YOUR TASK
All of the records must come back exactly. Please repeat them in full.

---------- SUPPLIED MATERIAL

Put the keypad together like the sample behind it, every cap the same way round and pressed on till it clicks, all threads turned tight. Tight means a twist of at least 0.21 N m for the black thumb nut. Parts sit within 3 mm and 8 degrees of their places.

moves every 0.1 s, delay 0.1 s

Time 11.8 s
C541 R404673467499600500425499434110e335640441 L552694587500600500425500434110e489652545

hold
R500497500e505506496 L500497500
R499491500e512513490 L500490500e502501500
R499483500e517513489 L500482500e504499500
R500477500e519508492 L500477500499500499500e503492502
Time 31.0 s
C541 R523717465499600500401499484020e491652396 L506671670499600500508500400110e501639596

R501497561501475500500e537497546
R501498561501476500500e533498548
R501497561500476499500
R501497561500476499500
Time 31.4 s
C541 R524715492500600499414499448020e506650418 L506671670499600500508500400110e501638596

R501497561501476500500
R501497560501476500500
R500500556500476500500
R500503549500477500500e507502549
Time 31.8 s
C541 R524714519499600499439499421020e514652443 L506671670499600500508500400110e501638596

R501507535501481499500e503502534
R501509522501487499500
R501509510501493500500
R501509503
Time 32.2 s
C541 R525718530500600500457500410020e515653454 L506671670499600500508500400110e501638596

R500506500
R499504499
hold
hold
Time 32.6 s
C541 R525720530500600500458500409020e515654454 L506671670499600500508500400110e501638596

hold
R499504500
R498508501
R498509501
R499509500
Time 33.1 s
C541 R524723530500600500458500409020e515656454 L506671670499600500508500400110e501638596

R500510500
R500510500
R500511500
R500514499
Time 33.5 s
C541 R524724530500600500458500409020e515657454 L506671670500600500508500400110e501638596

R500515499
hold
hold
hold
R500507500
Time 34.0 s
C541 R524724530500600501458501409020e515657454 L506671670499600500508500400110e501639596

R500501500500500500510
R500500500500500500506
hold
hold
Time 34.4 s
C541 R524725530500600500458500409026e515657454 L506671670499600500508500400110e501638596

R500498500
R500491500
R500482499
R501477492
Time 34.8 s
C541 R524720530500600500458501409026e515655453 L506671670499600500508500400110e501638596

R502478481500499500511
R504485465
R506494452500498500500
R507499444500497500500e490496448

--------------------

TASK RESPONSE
Put the keypad together like the sample behind it, every cap the same way round and pressed on till it clicks, all threads turned tight. Tight means a twist of at least 0.21 N m for the black thumb nut. Parts sit within 3 mm and 8 degrees of their places.

moves every 0.1 s, delay 0.1 s

Time 11.8 s
C541 R404673467499600500425499434110e335640441 L552694587500600500425500434110e489652545

hold
R500497500e505506496 L500497500
R499491500e512513490 L500490500e502501500
R499483500e517513489 L500482500e504499500
R500477500e519508492 L500477500499500499500e503492502
Time 31.0 s
C541 R523717465499600500401499484020e491652396 L506671670499600500508500400110e501639596

R501497561501475500500e537497546
R501498561501476500500e533498548
R501497561500476499500
R501497561500476499500
Time 31.4 s
C541 R524715492500600499414499448020e506650418 L506671670499600500508500400110e501638596

R501497561501476500500
R501497560501476500500
R500500556500476500500
R500503549500477500500e507502549
Time 31.8 s
C541 R524714519499600499439499421020e514652443 L506671670499600500508500400110e501638596

R501507535501481499500e503502534
R501509522501487499500
R501509510501493500500
R501509503
Time 32.2 s
C541 R525718530500600500457500410020e515653454 L506671670499600500508500400110e501638596

R500506500
R499504499
hold
hold
Time 32.6 s
C541 R525720530500600500458500409020e515654454 L506671670499600500508500400110e501638596

hold
R499504500
R498508501
R498509501
R499509500
Time 33.1 s
C541 R524723530500600500458500409020e515656454 L506671670499600500508500400110e501638596

R500510500
R500510500
R500511500
R500514499
Time 33.5 s
C541 R524724530500600500458500409020e515657454 L506671670500600500508500400110e501638596

R500515499
hold
hold
hold
R500507500
Time 34.0 s
C541 R524724530500600501458501409020e515657454 L506671670499600500508500400110e501639596

R500501500500500500510
R500500500500500500506
hold
hold
Time 34.4 s
C541 R524725530500600500458500409026e515657454 L506671670499600500508500400110e501638596

R500498500
R500491500
R500482499
R501477492
Time 34.8 s
C541 R524720530500600500458501409026e515655453 L506671670499600500508500400110e501638596

R502478481500499500511
R504485465
R506494452500498500500
R507499444500497500500e490496448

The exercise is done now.